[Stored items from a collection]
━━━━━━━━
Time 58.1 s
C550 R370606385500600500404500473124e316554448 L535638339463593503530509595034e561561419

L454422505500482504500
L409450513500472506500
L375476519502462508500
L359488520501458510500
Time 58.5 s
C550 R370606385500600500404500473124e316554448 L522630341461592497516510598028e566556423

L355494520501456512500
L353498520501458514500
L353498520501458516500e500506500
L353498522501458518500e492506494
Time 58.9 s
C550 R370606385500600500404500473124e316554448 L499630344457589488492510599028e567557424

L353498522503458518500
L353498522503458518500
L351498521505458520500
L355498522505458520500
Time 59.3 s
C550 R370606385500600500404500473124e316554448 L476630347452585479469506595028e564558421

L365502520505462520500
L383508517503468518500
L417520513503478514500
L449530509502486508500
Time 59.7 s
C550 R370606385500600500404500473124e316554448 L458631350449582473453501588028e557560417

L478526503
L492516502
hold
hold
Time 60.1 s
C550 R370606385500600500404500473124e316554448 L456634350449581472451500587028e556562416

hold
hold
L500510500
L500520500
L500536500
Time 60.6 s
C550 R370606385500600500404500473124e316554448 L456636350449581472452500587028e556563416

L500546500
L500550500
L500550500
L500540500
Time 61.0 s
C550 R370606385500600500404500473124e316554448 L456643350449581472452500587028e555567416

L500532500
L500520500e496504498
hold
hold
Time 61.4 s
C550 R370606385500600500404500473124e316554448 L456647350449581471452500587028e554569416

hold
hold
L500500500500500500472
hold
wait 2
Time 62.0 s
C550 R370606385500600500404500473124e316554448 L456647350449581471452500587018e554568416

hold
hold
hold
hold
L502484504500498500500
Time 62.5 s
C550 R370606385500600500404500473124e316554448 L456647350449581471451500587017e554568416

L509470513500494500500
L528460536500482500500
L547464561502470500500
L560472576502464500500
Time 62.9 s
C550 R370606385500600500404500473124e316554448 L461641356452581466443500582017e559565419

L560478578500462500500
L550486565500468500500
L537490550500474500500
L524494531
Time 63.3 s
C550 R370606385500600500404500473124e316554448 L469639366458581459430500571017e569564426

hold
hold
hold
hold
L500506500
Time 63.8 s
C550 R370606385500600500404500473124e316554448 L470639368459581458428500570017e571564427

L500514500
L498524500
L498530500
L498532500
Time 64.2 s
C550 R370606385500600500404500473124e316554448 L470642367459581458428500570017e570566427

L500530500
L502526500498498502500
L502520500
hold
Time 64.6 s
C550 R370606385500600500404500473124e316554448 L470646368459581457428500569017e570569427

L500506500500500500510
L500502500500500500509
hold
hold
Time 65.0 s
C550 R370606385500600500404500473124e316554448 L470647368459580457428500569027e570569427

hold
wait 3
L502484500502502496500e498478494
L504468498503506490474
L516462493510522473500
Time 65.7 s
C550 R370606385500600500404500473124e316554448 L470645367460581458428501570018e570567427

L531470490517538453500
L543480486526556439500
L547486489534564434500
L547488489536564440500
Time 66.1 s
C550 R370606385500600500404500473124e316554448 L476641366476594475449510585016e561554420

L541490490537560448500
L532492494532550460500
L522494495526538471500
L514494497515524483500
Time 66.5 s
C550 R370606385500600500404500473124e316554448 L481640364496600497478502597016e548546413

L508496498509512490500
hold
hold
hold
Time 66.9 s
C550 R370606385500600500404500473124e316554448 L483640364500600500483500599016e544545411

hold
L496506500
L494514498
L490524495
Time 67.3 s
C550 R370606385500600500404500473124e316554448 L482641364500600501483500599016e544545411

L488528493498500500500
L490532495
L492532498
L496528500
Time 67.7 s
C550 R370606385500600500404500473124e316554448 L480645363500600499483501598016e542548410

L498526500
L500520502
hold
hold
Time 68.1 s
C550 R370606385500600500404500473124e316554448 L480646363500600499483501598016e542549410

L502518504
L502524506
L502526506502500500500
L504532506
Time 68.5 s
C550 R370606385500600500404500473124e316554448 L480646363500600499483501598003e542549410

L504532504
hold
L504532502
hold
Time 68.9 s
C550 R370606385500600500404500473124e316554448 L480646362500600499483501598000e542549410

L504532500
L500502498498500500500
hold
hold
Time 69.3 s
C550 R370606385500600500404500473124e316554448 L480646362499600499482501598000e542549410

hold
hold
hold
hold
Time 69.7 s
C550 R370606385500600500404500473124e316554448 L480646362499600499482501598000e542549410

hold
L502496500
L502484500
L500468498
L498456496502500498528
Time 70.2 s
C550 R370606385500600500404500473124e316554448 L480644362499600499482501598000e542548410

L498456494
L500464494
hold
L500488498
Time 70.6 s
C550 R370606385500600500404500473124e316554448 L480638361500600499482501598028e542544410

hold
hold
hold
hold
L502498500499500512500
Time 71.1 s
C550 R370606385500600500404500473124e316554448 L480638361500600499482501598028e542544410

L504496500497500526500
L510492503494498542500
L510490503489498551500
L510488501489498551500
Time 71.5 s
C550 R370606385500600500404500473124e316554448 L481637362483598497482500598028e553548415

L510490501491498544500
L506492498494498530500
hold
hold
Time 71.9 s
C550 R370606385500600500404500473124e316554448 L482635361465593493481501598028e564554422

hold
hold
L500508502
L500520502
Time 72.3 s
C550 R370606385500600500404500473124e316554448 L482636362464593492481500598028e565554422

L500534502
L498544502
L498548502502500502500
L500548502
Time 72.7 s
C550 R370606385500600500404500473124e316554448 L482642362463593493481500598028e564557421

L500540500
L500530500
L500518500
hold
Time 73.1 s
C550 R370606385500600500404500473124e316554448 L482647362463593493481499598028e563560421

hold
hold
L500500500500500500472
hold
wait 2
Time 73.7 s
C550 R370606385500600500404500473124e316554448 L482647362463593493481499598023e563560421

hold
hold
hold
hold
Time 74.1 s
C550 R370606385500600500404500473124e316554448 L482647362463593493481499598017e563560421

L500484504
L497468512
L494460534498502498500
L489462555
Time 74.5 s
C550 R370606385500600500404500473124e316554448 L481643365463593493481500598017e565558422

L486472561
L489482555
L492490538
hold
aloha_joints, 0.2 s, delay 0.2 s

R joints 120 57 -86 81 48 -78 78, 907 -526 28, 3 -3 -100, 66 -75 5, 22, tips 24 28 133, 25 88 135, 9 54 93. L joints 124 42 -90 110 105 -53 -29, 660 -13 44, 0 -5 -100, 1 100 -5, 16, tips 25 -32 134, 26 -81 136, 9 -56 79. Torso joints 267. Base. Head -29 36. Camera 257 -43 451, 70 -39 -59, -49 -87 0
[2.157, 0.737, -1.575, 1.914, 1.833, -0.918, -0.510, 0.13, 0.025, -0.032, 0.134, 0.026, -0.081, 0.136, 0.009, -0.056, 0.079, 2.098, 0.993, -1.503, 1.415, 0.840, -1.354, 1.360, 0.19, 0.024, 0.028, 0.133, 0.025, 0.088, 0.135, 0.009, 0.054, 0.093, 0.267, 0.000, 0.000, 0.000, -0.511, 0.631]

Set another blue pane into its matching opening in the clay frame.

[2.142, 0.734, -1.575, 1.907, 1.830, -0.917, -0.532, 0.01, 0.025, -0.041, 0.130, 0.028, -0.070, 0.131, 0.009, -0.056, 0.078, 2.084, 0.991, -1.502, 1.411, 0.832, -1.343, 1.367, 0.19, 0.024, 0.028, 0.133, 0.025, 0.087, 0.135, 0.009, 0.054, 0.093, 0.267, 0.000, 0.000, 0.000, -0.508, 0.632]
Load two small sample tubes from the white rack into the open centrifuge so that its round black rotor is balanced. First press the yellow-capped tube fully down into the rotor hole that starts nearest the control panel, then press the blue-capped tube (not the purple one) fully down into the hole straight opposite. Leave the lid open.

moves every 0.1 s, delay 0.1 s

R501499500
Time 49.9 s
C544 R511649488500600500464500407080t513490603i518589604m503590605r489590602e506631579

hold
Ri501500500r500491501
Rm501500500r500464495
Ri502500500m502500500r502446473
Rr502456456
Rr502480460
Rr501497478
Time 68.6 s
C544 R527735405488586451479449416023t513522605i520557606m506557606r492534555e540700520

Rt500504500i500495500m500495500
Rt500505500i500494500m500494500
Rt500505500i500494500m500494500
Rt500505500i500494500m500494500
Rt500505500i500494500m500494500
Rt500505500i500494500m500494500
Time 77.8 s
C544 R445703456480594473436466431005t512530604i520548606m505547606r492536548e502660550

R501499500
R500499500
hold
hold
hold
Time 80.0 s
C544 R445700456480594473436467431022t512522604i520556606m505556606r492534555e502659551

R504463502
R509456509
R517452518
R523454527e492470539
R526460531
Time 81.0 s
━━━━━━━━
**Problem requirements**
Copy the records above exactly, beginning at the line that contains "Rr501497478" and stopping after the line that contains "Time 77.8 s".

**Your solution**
Rr501497478
Time 68.6 s
C544 R527735405488586451479449416023t513522605i520557606m506557606r492534555e540700520

Rt500504500i500495500m500495500
Rt500505500i500494500m500494500
Rt500505500i500494500m500494500
Rt500505500i500494500m500494500
Rt500505500i500494500m500494500
Rt500505500i500494500m500494500
Time 77.8 s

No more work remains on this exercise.